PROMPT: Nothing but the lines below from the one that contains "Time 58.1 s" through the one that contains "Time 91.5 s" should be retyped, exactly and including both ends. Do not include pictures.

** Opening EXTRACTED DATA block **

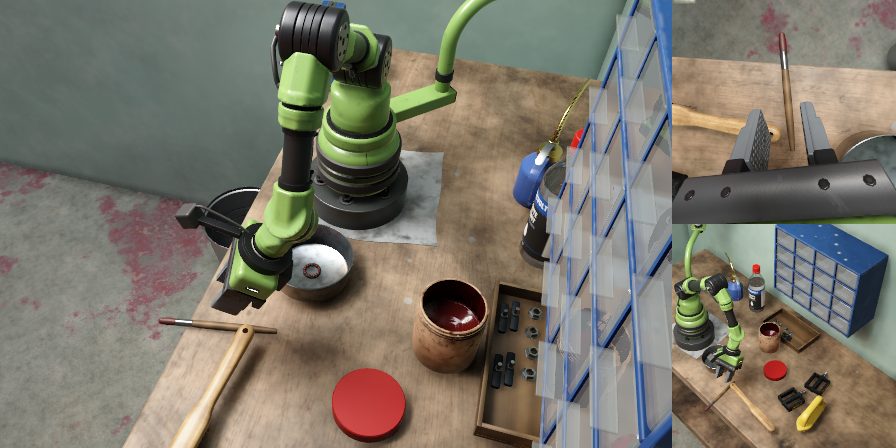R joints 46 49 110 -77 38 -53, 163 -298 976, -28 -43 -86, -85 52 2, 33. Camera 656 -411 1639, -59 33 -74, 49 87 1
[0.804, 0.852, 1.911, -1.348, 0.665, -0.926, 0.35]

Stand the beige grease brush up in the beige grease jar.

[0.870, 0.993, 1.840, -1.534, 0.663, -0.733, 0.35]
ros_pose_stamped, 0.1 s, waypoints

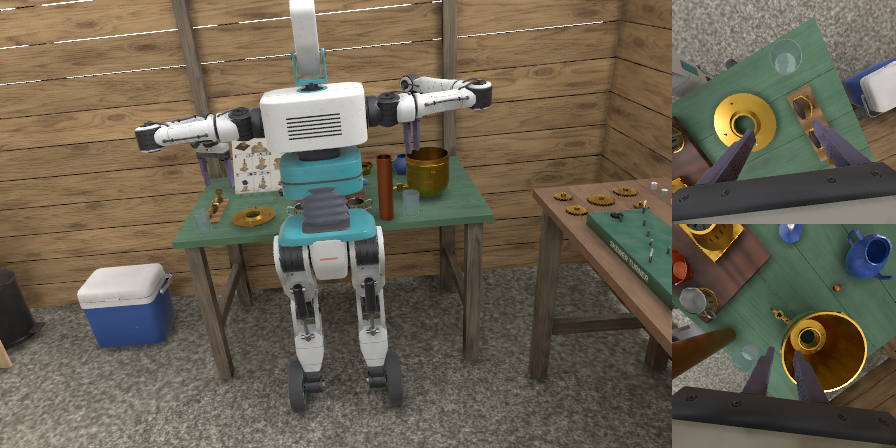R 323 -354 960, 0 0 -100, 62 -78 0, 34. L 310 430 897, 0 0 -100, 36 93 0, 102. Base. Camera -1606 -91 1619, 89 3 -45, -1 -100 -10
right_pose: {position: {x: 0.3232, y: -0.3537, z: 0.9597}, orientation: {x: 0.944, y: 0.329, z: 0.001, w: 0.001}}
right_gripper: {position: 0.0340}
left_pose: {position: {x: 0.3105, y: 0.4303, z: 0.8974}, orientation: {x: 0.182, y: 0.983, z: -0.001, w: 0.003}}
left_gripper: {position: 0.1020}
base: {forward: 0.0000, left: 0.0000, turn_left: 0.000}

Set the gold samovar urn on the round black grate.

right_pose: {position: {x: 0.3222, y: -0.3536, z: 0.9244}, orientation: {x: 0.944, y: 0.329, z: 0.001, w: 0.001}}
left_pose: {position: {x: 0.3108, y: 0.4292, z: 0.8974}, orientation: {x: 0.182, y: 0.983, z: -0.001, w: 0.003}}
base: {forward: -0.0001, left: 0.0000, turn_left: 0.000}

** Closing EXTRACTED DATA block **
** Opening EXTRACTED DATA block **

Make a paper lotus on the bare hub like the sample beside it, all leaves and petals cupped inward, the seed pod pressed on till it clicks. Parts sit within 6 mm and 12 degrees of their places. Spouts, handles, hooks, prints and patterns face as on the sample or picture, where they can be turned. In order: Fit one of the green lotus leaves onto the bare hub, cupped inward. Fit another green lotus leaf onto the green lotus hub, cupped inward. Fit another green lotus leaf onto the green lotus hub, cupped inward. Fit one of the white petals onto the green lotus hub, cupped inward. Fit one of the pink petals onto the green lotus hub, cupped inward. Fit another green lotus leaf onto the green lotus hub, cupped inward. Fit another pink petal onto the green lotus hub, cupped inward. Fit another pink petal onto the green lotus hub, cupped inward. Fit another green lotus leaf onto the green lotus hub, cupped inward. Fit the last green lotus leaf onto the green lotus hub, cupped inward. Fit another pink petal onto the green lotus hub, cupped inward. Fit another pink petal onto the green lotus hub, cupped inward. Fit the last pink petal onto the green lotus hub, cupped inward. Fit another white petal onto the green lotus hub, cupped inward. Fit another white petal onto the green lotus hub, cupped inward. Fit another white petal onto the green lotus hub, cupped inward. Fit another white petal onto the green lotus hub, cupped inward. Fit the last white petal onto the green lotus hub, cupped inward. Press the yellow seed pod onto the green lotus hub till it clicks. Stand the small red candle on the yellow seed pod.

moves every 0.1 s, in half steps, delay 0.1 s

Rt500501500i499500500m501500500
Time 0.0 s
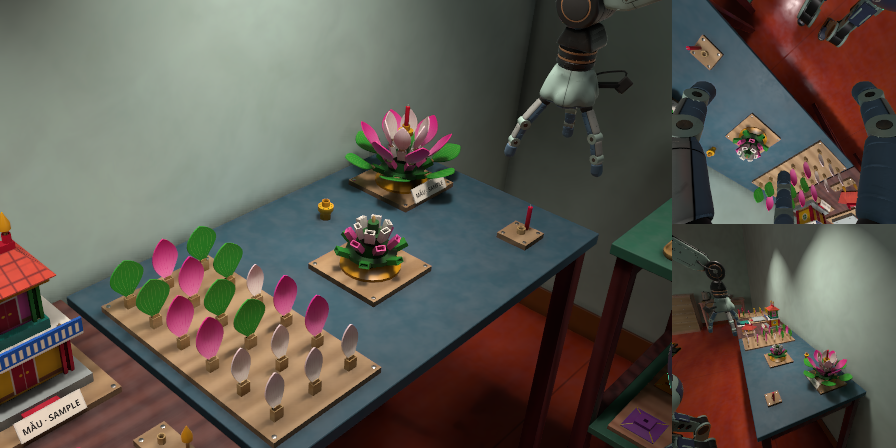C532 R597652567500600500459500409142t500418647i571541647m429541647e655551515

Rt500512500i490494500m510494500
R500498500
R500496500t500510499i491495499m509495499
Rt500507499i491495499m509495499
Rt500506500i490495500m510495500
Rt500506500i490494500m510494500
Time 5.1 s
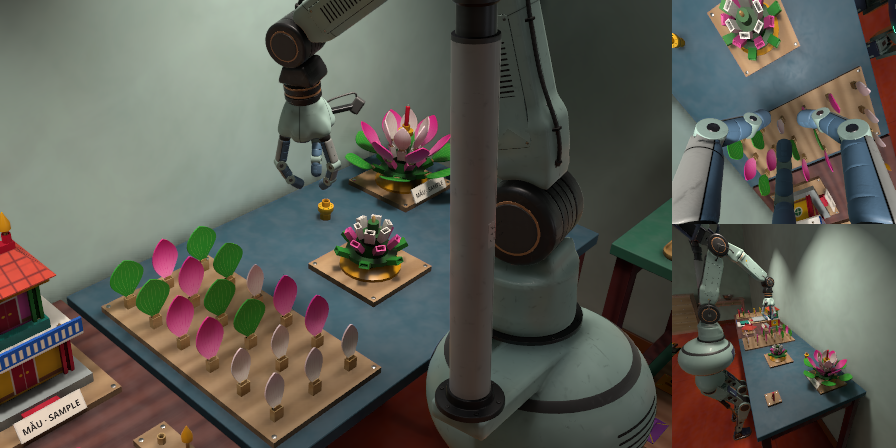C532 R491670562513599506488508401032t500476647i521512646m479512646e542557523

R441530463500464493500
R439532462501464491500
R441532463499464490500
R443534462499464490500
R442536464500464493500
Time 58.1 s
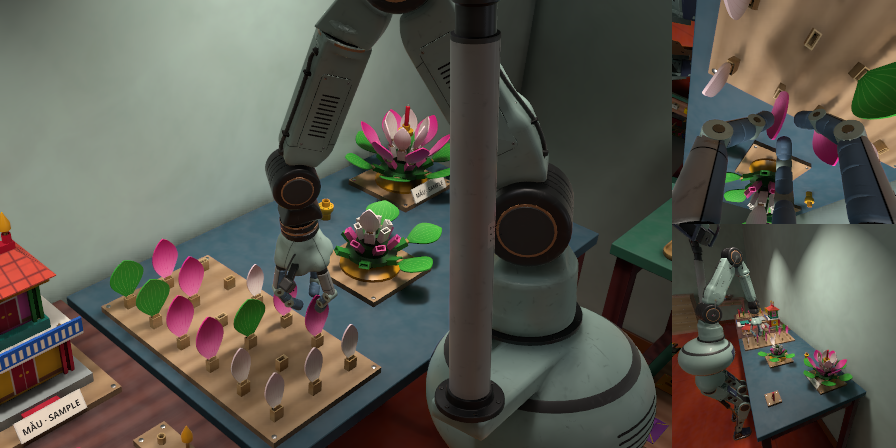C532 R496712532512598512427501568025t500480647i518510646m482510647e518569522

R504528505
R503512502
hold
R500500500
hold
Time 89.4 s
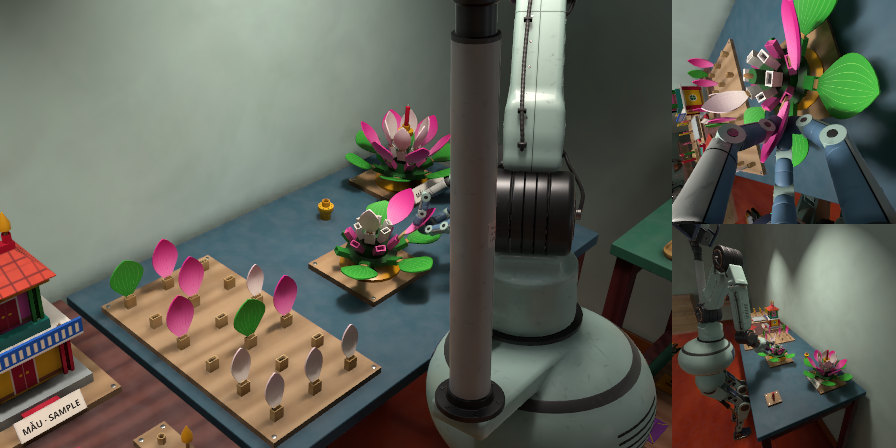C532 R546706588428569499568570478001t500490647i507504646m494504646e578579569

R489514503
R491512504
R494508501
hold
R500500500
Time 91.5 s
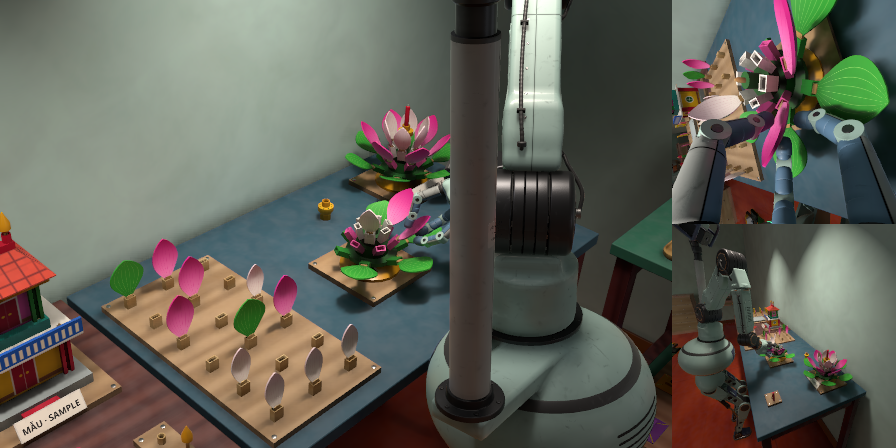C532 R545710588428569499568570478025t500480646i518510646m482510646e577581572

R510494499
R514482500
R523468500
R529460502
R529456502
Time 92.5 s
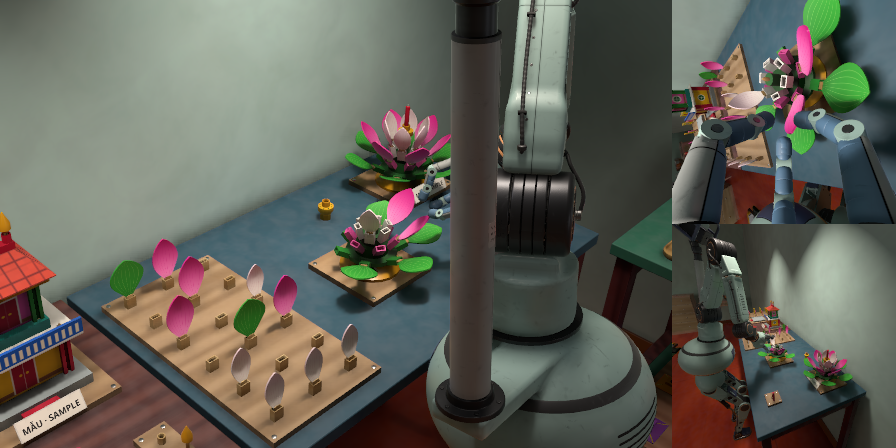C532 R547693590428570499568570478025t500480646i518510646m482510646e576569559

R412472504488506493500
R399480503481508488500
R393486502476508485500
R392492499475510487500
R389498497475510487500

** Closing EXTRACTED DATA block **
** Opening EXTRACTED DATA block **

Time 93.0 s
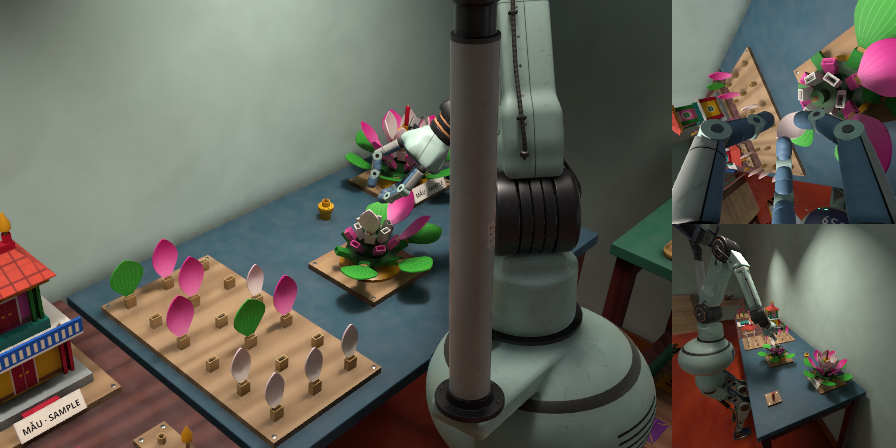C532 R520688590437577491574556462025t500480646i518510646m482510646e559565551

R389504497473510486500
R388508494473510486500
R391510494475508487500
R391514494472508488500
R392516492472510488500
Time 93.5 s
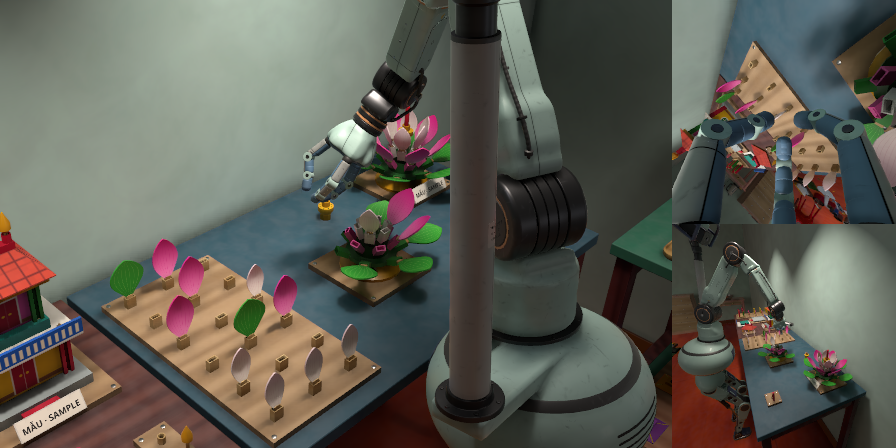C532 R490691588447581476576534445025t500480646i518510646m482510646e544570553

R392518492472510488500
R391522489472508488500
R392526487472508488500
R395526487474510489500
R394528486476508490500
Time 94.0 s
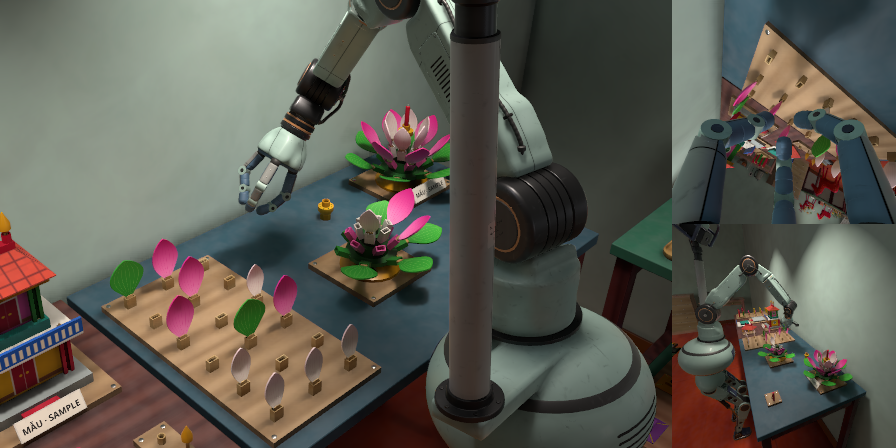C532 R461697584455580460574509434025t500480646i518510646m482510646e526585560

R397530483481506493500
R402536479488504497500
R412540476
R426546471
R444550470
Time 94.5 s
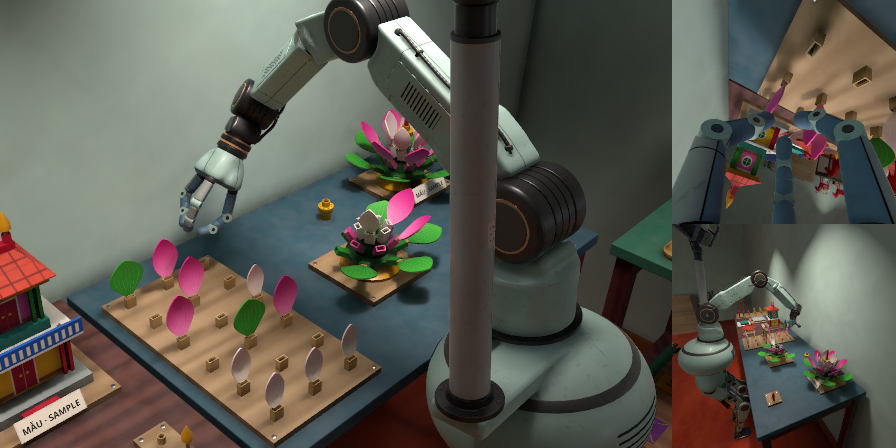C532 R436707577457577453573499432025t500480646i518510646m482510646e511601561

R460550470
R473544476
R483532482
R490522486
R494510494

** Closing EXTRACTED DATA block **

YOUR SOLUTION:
Time 58.1 s
C532 R496712532512598512427501568025t500480647i518510646m482510647e518569522

R504528505
R503512502
hold
R500500500
hold
Time 89.4 s
C532 R546706588428569499568570478001t500490647i507504646m494504646e578579569

R489514503
R491512504
R494508501
hold
R500500500
Time 91.5 s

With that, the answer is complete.